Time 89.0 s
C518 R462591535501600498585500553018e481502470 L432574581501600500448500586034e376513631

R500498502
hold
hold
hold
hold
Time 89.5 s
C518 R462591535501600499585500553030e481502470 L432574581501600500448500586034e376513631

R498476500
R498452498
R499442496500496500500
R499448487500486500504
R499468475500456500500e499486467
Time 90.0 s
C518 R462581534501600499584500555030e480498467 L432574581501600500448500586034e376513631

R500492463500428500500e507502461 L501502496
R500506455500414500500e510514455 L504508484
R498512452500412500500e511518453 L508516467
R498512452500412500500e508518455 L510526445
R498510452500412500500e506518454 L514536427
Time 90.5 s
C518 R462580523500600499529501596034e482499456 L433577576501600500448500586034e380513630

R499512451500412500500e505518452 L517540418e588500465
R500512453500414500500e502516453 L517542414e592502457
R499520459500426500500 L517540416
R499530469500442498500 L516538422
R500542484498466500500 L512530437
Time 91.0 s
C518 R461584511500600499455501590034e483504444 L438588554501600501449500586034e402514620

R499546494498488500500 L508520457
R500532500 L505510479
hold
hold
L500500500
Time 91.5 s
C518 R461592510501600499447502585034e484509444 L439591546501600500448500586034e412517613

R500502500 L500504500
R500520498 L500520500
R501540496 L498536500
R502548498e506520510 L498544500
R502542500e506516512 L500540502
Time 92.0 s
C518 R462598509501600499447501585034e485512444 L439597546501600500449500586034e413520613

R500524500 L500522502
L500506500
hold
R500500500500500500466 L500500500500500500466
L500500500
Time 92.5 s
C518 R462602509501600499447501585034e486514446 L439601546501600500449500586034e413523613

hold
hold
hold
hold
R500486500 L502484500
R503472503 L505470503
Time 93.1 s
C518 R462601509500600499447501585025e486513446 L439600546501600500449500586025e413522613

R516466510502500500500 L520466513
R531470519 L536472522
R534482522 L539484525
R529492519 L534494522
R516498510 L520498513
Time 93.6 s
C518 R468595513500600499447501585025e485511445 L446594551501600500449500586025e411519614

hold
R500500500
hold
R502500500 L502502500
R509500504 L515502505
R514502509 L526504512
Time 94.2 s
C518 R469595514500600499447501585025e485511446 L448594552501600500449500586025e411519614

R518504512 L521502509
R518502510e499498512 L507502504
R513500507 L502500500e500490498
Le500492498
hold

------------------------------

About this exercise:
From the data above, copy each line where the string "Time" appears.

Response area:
Time 89.0 s
Time 89.5 s
Time 90.0 s
Time 90.5 s
Time 91.0 s
Time 91.5 s
Time 92.0 s
Time 92.5 s
Time 93.1 s
Time 93.6 s
Time 94.2 s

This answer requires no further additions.